Infocomm 2017: Day Two Impressions – Where Are The Gimmicks?

June 16, 2017 by Dave Haynes

 

My time on the floor was pretty finite on Day 2, but here some quick impressions …

Panasonic now has a projection mapping software tool aimed at the sports market, going after Christie and its Mystique software, which makes projection mapping possible on the competition surfaces of, for example, an NBA or  NHL arena. Panasonic’s seemed aimed at the larger canvas of American football and global soccer stadiums, which is interesting, since most of the games are played during the day.

I always assumed ice was an ideal surface for projection mapping, but in the Big Canvas session I ran Thursday, Olivier Gagnon from Quebec City’s 20K, said it was actually really bad because the projection images don’t reflect well.

There are precious few qimmicks on the floor, at least that I saw. Just one company with glasses-free 3D and that was an LED wall, not an LCD. It looks particularly horrible and pointless in LED, by the way.

I know there is a VR area somewhere on the massive floor but I haven’t bumped into it yet.
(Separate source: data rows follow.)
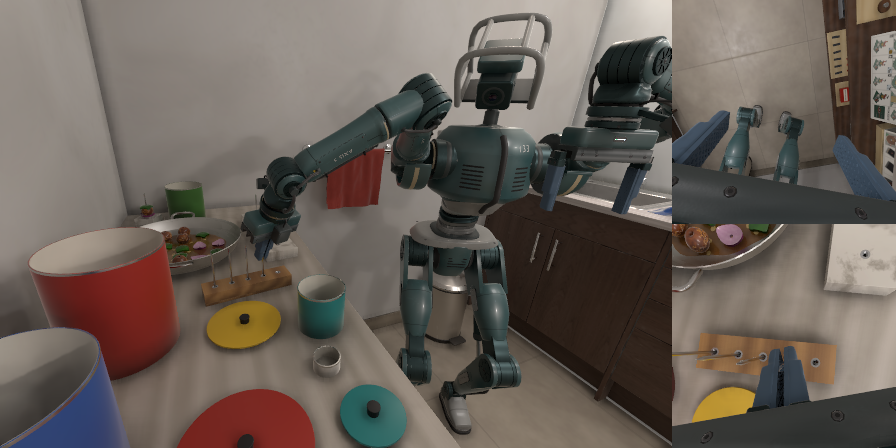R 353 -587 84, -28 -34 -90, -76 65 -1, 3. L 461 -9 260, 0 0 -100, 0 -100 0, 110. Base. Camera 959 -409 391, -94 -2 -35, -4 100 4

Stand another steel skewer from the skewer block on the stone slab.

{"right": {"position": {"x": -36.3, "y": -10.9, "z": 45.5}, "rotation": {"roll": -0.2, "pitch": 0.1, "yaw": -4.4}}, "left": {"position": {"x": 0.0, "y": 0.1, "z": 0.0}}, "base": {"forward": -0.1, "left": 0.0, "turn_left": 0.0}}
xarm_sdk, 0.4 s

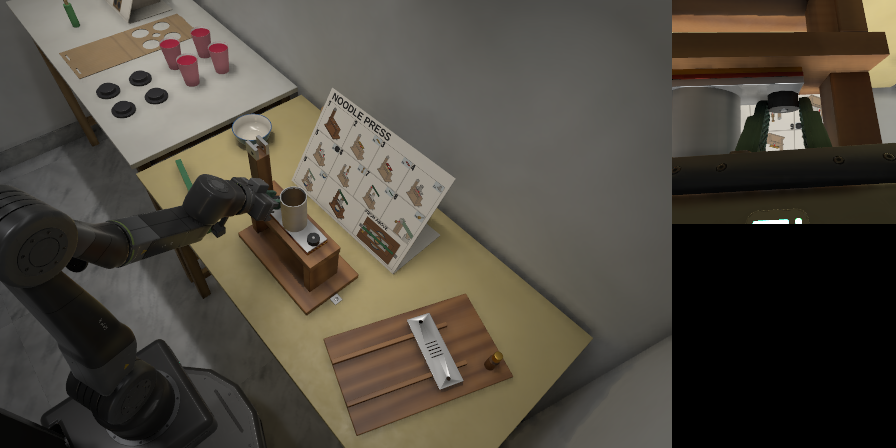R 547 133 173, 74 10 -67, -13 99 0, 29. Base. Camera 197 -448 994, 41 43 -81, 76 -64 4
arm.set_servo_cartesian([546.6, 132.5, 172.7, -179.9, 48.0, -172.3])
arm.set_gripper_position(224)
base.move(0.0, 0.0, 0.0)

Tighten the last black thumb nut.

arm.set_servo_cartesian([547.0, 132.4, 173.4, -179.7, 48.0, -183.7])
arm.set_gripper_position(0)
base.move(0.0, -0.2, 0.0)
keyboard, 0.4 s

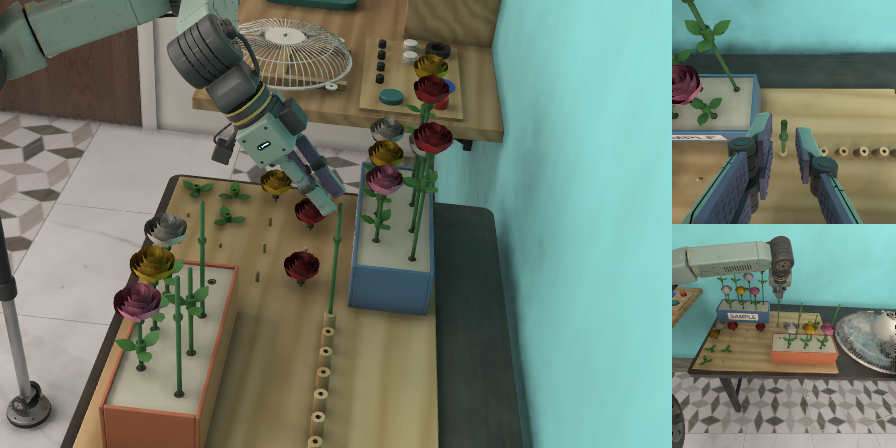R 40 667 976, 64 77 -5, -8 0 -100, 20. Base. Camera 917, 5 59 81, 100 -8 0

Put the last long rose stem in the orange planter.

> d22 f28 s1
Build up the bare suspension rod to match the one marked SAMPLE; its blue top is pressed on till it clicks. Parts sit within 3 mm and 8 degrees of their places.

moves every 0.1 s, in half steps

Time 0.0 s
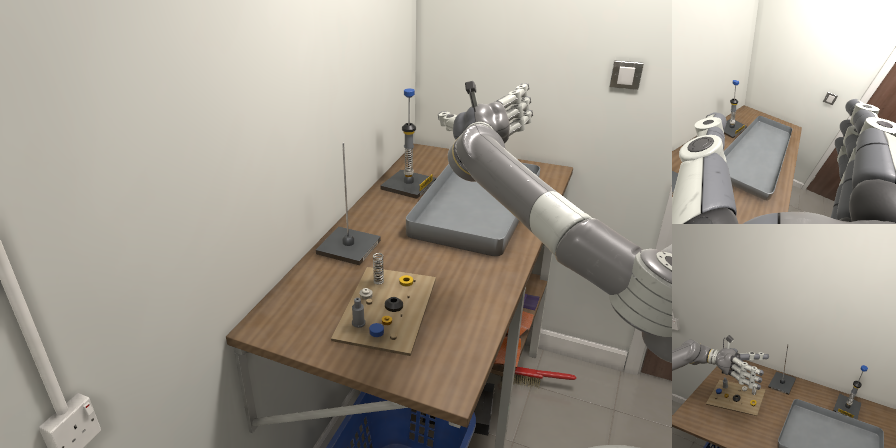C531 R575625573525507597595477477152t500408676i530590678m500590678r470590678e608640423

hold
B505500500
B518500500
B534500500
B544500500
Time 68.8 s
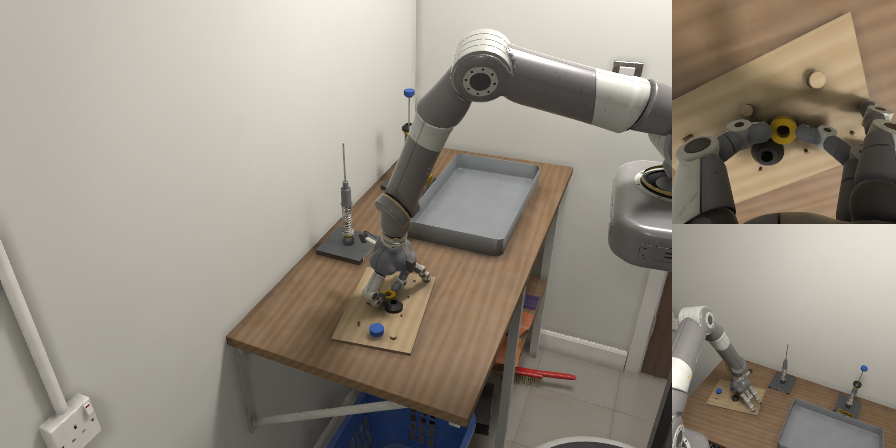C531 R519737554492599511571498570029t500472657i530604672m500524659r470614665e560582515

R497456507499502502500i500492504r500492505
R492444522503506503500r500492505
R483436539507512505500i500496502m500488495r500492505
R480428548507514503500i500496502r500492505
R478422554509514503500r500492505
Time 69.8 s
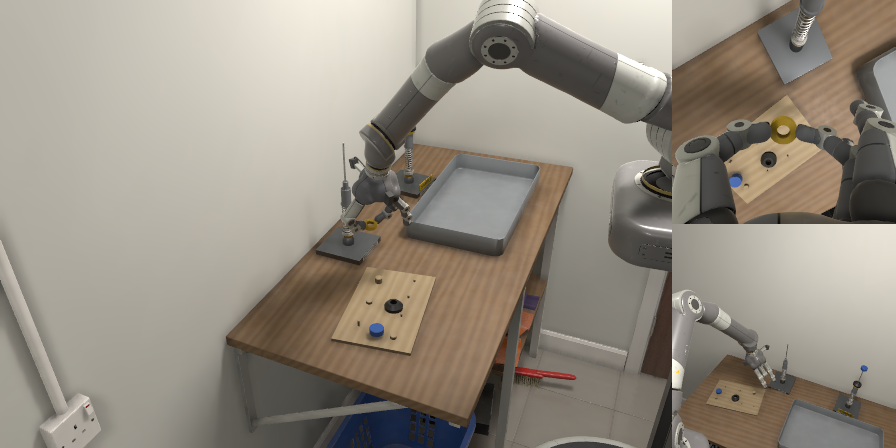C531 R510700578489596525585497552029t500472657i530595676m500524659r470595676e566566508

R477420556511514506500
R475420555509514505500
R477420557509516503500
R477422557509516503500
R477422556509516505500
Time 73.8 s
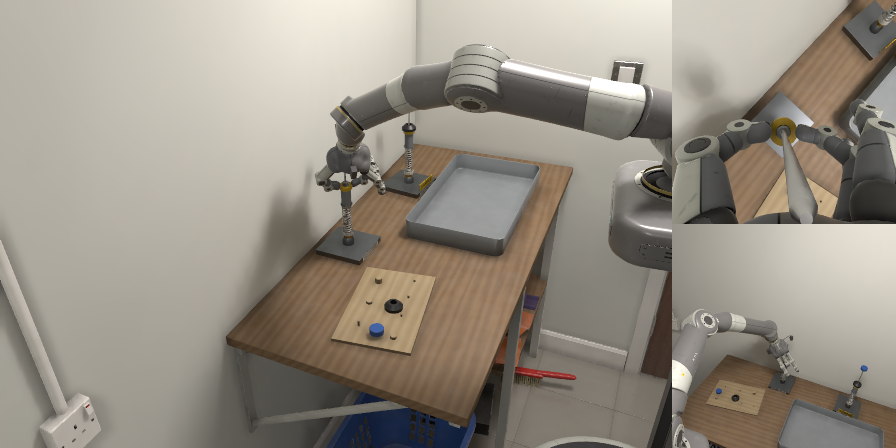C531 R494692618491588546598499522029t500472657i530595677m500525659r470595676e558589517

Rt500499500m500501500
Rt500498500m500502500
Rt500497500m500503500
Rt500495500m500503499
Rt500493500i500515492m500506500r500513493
I did see an immersive combo floor-projection/curved video wall thing dubbed at Virtularium at the NEC booth. Big shrug, really, but I’m not the market and this stuff, to me, is heavily, heavily dependent on great content.

Kinda sorta feeling like you are in a shark tank (even 4K stretched over many narrow bezel displays) didn’t move me.

A virtual TV set Planar/Leyard had running is clever. It uses LED on the floor and walls to show an animated surface – in this case the deck of a ship, with stairs. People could walk into the set and see themselves on monitors. I could imagine broadcasters doing some interesting things with this, though something similar has long been possible with green screens/chroma keying (and way cheaper).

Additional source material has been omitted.